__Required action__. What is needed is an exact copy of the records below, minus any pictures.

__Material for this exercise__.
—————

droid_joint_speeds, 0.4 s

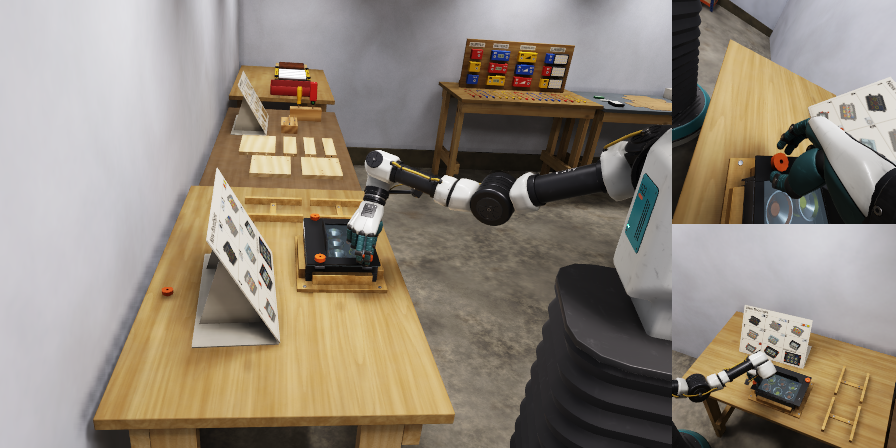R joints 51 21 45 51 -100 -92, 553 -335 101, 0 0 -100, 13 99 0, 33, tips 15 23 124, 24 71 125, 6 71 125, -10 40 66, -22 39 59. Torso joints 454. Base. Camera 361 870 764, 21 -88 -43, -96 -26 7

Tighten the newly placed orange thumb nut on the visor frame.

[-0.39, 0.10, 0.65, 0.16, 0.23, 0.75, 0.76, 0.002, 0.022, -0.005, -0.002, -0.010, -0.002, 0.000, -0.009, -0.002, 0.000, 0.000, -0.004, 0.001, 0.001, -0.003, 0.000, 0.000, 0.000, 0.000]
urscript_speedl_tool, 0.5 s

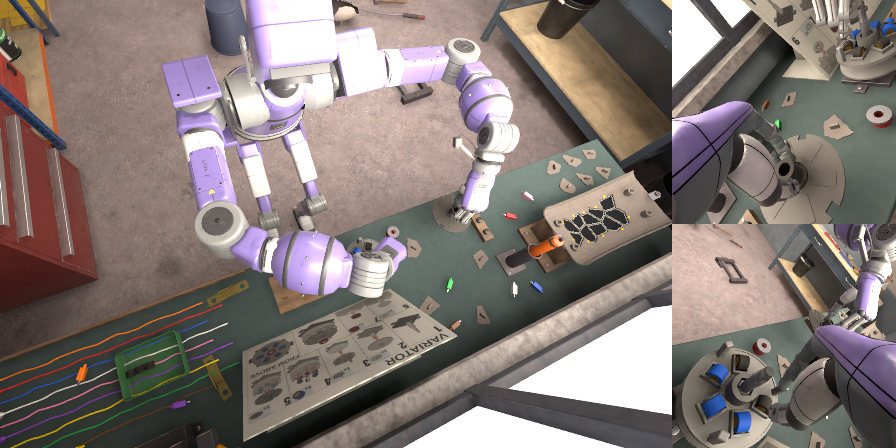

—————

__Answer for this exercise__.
droid_joint_speeds, 0.4 s

R joints 51 21 45 51 -100 -92, 553 -335 101, 0 0 -100, 13 99 0, 33, tips 15 23 124, 24 71 125, 6 71 125, -10 40 66, -22 39 59. Torso joints 454. Base. Camera 361 870 764, 21 -88 -43, -96 -26 7

Tighten the newly placed orange thumb nut on the visor frame.

[-0.39, 0.10, 0.65, 0.16, 0.23, 0.75, 0.76, 0.002, 0.022, -0.005, -0.002, -0.010, -0.002, 0.000, -0.009, -0.002, 0.000, 0.000, -0.004, 0.001, 0.001, -0.003, 0.000, 0.000, 0.000, 0.000]
urscript_speedl_tool, 0.5 s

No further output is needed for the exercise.